Moreover, I’ve taken the liberty of assembling a number of high-quality images of the great poet, as is my wont. These were scattered across the web, made all the more disparate by the varied ways his name is transliterated into Latin in different European languages. Following the images, Jakobson’s excellent 1931 essay “On a Generation that Squandered Its Poets” appears. Here are the books for download.

  1. Bengt Jangfeldt, Mayakovsky: A Biography (2007)
  2. Roman Jakobson, My Futurist Years
  3. Roman Jakobson, Language in Literature

On a generation that squandered its poets

Roman Jakobson
Mayakovsky’s Death
Berlin, Germany: 1931

Killed; —
Little matter
Whether I or he
Killed them.

Mayakovsky’s poetry — his imagery, his lyrical composition — I have written about these things and published some of my remarks. The idea of writing a monograph has never left me. Mayakovsky’s poetry is qualitatively different from everything in Russian verse before him, however intent one may be on establishing genetic links. This is what makes the subject particularly intriguing. The structure of his poetry is profoundly original and revolutionary. But how it is possible to write about Mayakovsky’s poetry now, when the paramount subject is not the rhythm but the death of the poet, when (if I may resort to Mayakovsky’s own poetic phrase) “sudden grief” is not yet ready to give in to “a clearly realized pain”?

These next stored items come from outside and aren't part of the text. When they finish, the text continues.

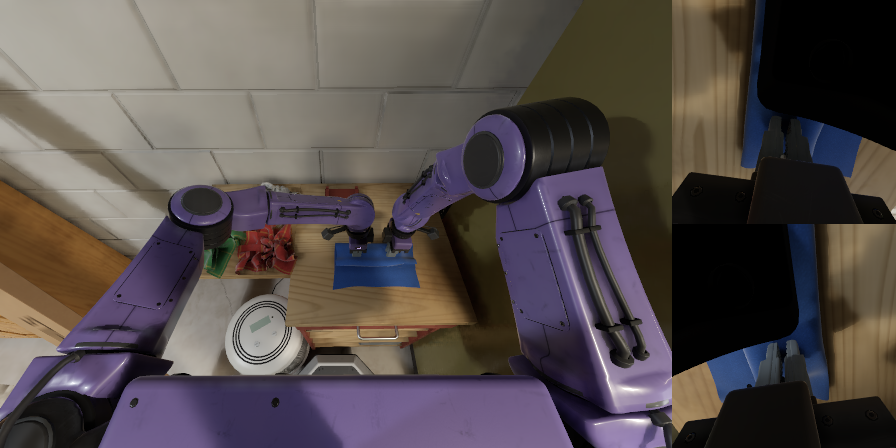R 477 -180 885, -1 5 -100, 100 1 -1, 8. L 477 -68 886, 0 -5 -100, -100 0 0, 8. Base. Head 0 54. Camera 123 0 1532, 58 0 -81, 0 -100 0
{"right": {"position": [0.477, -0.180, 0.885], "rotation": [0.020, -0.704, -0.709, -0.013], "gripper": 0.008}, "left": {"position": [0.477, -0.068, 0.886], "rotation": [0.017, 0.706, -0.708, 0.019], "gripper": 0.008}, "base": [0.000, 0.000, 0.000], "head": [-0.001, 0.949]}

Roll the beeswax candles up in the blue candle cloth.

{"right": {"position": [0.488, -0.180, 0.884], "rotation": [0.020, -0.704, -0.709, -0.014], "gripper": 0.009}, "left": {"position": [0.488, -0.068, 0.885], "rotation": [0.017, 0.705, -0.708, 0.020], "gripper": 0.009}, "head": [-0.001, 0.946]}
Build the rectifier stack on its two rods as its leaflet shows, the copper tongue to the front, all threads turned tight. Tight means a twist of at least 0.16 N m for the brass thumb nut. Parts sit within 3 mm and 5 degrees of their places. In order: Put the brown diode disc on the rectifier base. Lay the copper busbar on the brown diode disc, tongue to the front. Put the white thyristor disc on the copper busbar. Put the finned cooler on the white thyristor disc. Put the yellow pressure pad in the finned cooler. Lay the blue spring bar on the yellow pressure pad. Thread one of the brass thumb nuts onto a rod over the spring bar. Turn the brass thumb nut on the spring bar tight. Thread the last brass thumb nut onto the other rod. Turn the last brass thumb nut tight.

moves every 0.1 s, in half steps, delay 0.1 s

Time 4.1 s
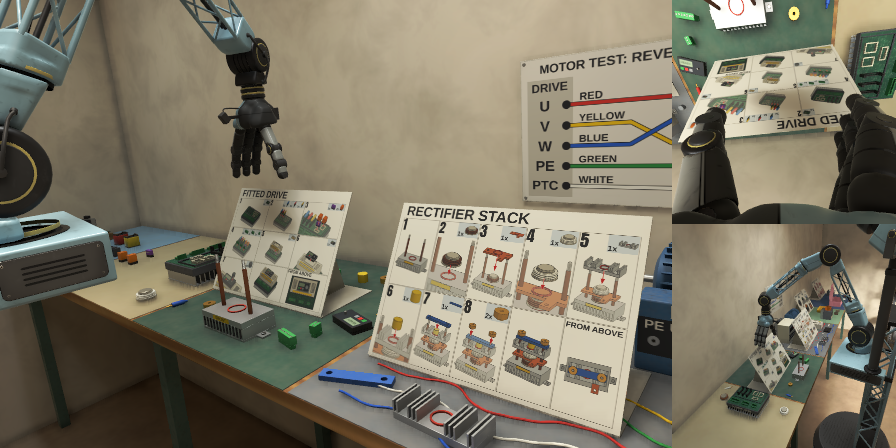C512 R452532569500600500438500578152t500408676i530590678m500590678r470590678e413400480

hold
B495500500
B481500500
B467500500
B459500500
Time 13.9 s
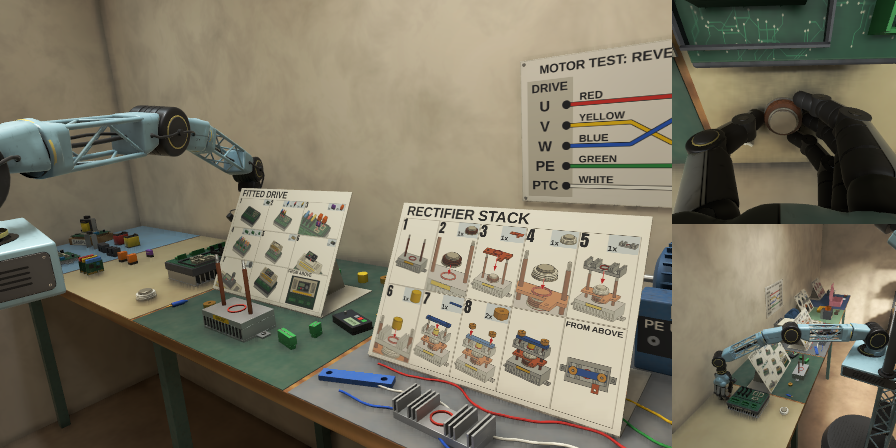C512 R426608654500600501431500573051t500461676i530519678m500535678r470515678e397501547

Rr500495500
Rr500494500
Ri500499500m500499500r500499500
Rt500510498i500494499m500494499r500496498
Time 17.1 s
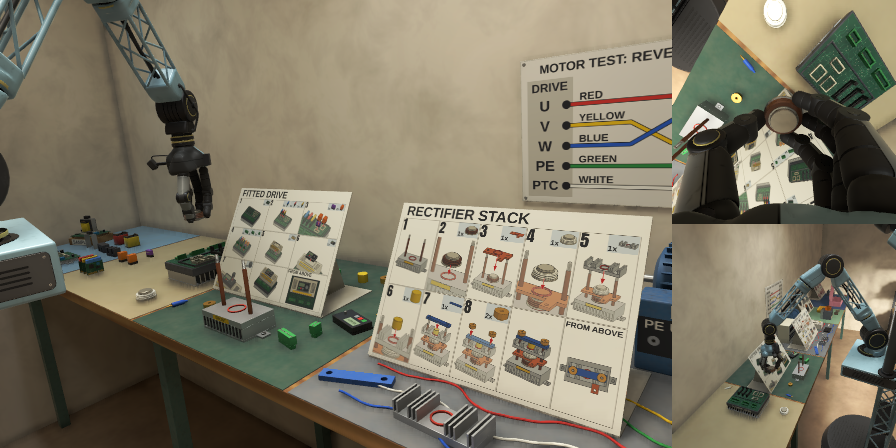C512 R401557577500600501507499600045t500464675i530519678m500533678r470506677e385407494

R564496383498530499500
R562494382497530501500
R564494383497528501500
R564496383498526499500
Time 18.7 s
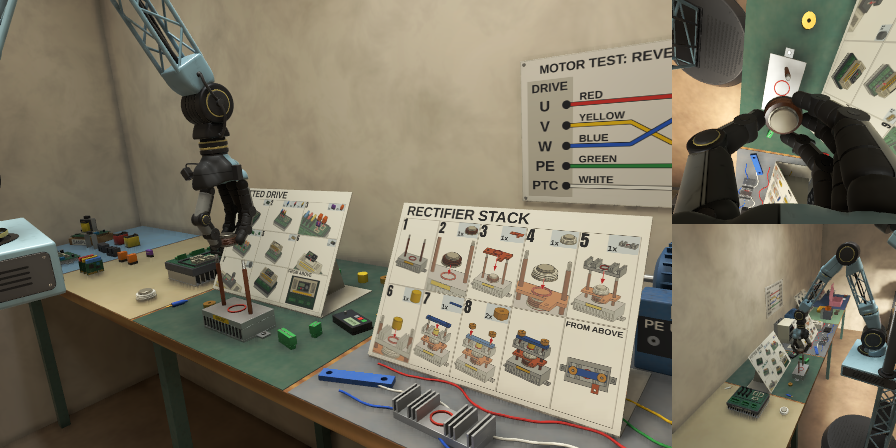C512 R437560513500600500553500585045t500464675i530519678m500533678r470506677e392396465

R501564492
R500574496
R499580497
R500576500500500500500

During one of our meetings, Mayakovsky, as was his custom, read me his latest poems. Considering his creative potential I could not help comparing them with what he might have produced. “Very good,” I said, “but not as good as Mayakovsky.” Yet now the creative powers are canceled out, the inimitable stanzas can no longer be compared to anything else, the words “Mayakovsky’s last poems” have suddenly taken on a tragic meaning. Sheer grief at his absence has overshadowed the absent one. Now it is more painful, but still easier, to write not about the one we have lost but rather about our own loss and those of us who have suffered it.

It is our generation that has suffered the loss. Roughly, those of us who are now between thirty and forty-five years old. Those who, already fully matured, entered into the years of the Revolution not as unmolded clay but still not hardened, still capable of adapting to experience and change, still capable of taking a dynamic rather than a static view of our lives.